To sustain an autonomous oscillation, however, requires a positive input to fuel the transcription of tim and per. The discovery of the Clock gene in mouse by Joseph Takahashi [20], [21], [22] and subsequently its partner BMAL1 [23] establishes that CLOCK-BMAL1 heterodimers binding to the enhancer E-box serves as the positive input component to drive per transcriptional oscillations. Importantly, PER and TIM inhibit Drosophila CLOCK activity, thereby closing the circadian feedback loop [24]. Hall and Rosbash went on to discover the Drosophila Clk and Cyc, orthlogs of mammalian Clock and Bmal1, respectively, as positive transcription factors for per and tim [25], [26]. Putting together into the core TTFL model of circadian rhythms, the core transcriptional activator (Clk and Cyc in Drosophila and Clock and Bmal1 in mammals) drives the expression of their own negative regulators (Per and tim in Drosophila and Per 1–3 and Cry 1–2 in mammals) (Fig. 1).

Fig. 1

Oversimplified schematic drawing showing the core transcriptional translational feedback loop (TTFL) clockwork mechanism in Drosophila (left) and mammals (right).

However, the biochemical processes involved in transcription and translation are generally rapid and a delayed formation of PER/TIM is required to ensure a period of ∼24 h [15]. Young's discovery of another essential clock component the doubletime (dbt) gene provides the needed delay [27], [28]. The dbt gene encodes a kinase (casein kinase 1) that binds to and phosphorylates PER for degradation, and as such DBT reduces the stability and accumulation of PER, thereby promoting a delay between per/tim transcription and PER/TIM nuclear function (see Fig. 1). In hamster, the short-period tau mutant CKIε (casein kinase 1 epsilon), the mammalian orthlogs of Drosophila DBT, has markedly reduced maximal velocity and autophosphorylation state [29].

Perspectives

The core TTFL model, PER/TIM binds to and inhibits their own gene transcription by CLOCK/CYCLE, established in Drosophila is considered to be the canonical model for circadian clocks. Although the core proteins may not be conserved across species, meaning that circadian clocks may have evolved multiple times, the core TTFL structure is very similar in mammals [30], plants [31], the filamentous fungus Neurospora crassa [32], and even in the cyanobacterium Synecchococcus aureus [33] (see ref. [34] for review).
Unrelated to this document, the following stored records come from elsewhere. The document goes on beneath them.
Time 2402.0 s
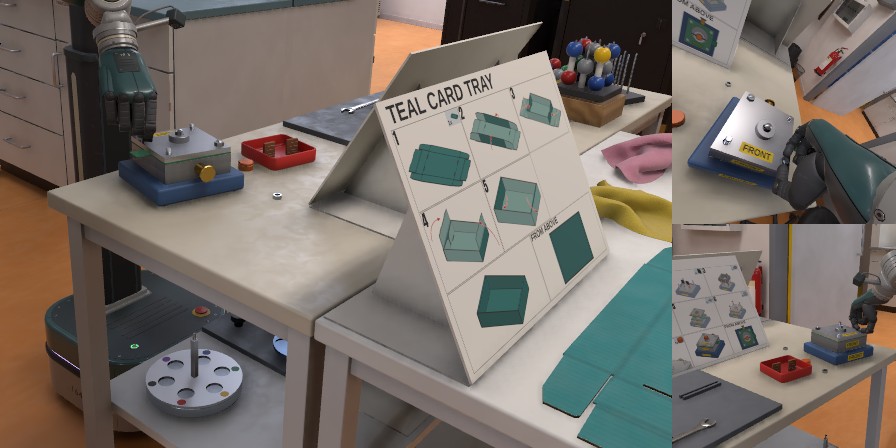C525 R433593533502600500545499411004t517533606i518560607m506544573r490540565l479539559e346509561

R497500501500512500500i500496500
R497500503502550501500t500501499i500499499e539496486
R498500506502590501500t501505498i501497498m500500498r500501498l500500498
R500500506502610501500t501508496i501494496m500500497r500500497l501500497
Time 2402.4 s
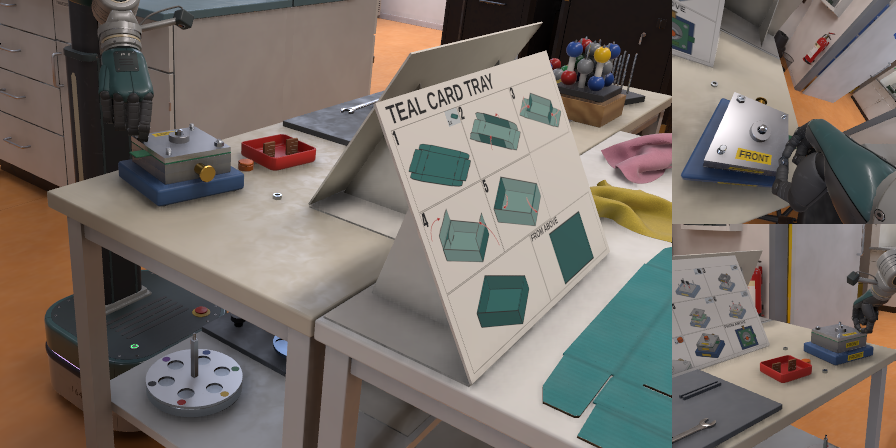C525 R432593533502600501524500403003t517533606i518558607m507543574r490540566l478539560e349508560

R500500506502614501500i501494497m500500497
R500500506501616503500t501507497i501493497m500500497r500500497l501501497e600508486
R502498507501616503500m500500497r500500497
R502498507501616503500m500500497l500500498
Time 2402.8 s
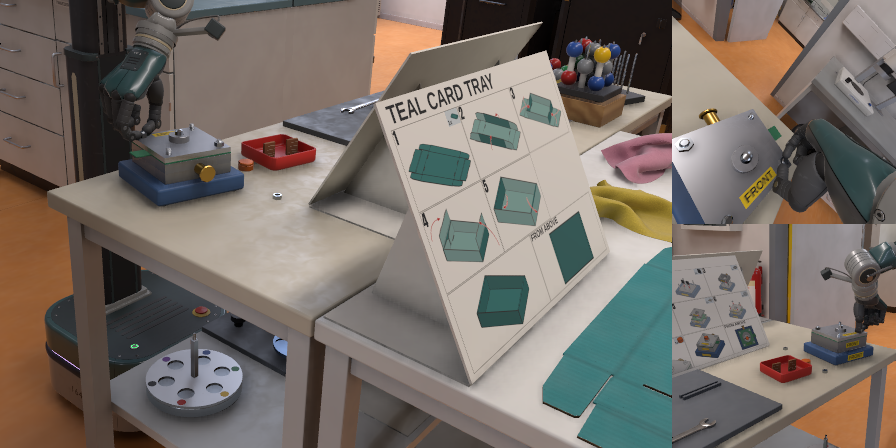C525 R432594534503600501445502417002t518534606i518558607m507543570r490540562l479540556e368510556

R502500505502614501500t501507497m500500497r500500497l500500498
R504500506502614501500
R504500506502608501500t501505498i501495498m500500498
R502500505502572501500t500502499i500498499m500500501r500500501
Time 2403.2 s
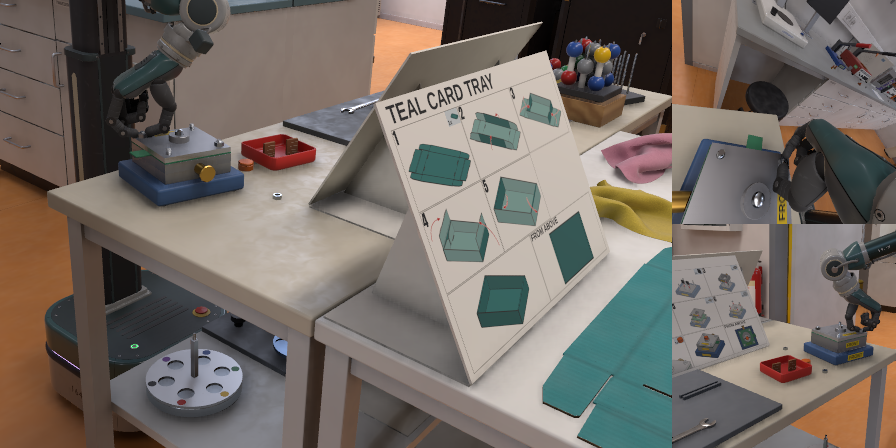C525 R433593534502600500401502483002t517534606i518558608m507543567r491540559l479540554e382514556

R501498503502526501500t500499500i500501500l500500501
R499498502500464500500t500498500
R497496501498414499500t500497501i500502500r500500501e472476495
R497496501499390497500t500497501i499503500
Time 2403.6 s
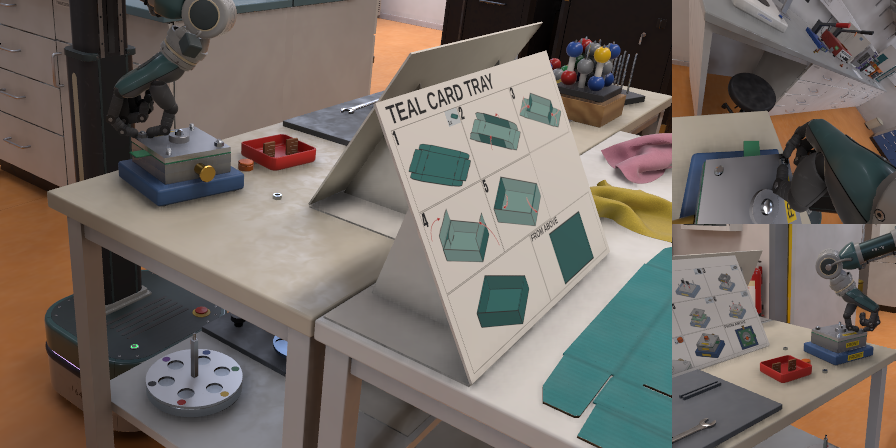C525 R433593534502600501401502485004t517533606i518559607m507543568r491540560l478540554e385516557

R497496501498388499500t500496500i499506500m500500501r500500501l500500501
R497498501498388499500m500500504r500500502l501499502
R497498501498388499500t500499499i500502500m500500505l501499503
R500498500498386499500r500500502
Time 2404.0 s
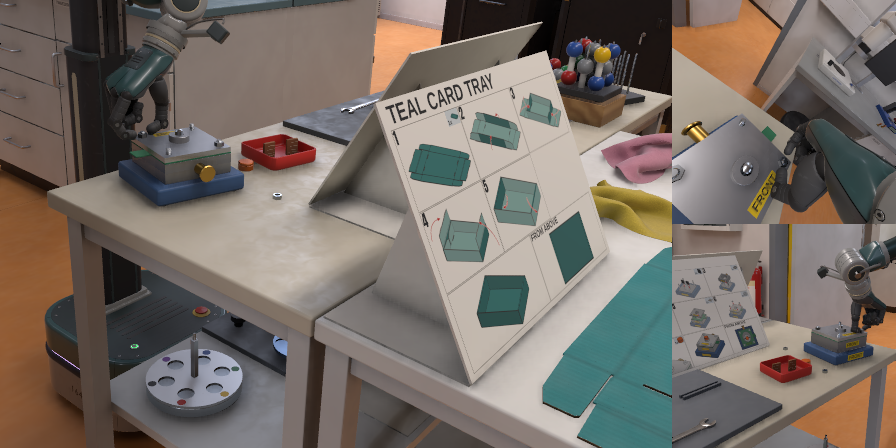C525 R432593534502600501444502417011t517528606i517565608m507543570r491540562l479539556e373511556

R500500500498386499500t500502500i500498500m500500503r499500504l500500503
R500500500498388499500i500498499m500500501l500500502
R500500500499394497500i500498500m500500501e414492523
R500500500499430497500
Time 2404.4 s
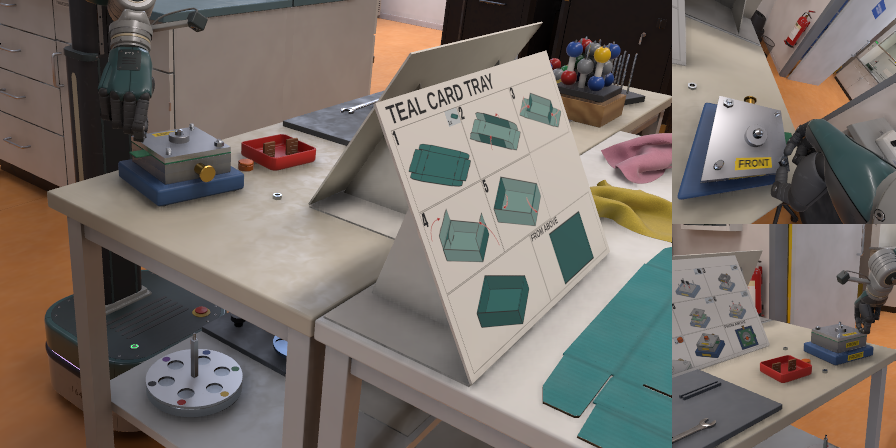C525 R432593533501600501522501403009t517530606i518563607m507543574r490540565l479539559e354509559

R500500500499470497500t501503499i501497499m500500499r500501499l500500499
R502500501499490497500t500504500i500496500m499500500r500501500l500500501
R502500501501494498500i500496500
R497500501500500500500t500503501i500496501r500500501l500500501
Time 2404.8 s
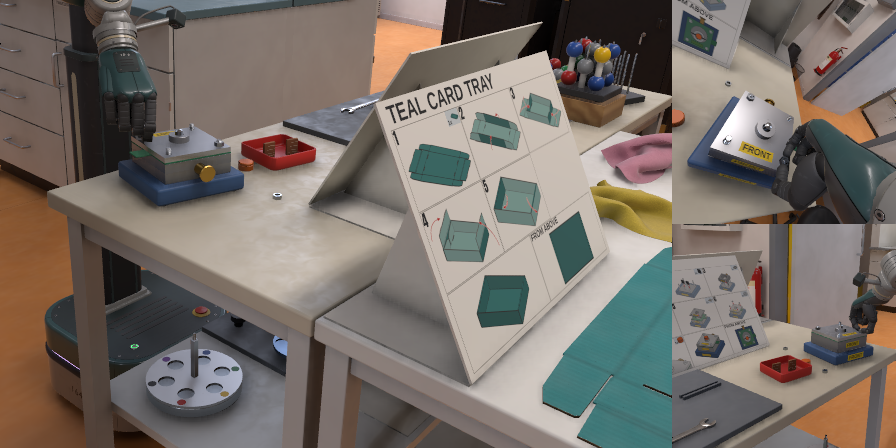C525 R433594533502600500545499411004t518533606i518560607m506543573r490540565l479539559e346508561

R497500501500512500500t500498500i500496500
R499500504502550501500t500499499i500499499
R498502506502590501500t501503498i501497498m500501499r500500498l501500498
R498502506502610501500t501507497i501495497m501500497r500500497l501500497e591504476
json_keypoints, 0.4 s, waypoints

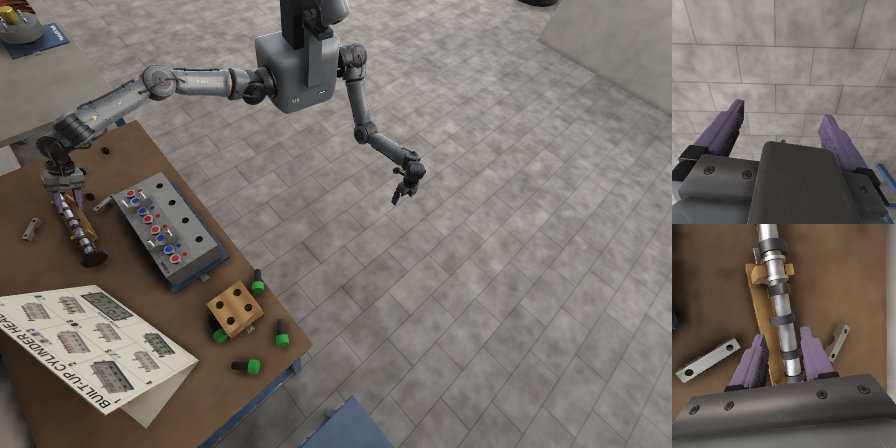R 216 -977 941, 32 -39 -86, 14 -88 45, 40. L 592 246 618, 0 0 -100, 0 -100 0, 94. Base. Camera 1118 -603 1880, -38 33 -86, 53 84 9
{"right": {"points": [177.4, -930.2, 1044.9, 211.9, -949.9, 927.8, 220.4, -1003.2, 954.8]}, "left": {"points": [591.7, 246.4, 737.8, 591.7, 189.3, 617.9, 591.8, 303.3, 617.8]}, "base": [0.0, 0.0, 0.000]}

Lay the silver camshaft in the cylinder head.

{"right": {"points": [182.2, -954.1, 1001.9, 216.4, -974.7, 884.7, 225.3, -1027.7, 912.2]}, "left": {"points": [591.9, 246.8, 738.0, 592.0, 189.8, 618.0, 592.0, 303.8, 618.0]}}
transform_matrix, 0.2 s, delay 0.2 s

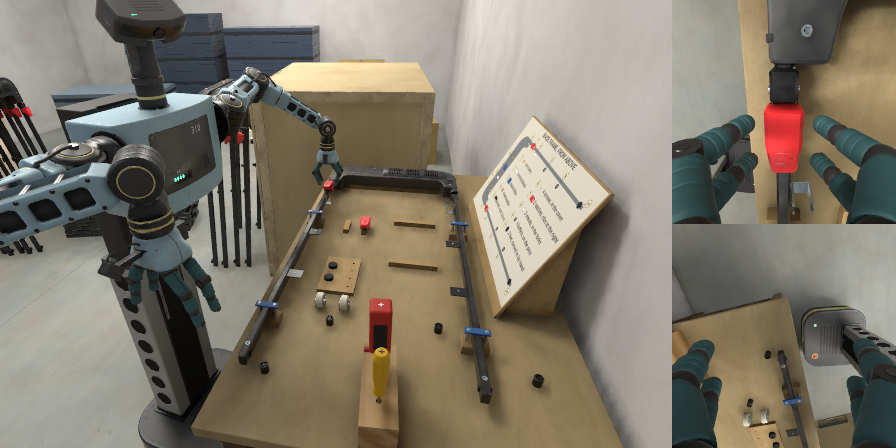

Interestingly, a temperature-compensated circadian oscillation of KaiC phosphorylation in the cyanobacterium can be reconstituted in the test tube even in the absence of transcription and translation by simply adding recombinant proteins and ATP [35]. Recent studies also indicate the presence of transcription-independent circadian oscillations in the oxidation state of peroxiredoxin proteins in human red blood cells, algae, and in all domains of life [36], [37], [38].

In conclusion, the nearly ubiquitous presence of circadian clocks in all life forms suggests evolutionary advantage to being able to anticipate and adapt to the daily changing environments. Indeed, the clock genes have since greatly expanded along with parallel feedback loops added to allow mutual interaction between circadian clocks and various aspects of physiology, attesting to a role beyond simple time-keeping. The 2017 Nobel Prize in Physiology or Medicine was awarded to honor the three Nobel Laureates for their discoveries of molecular mechanisms controlling the circadian rhythm.

Conflicts of interest

The author declares that he has no competing interest.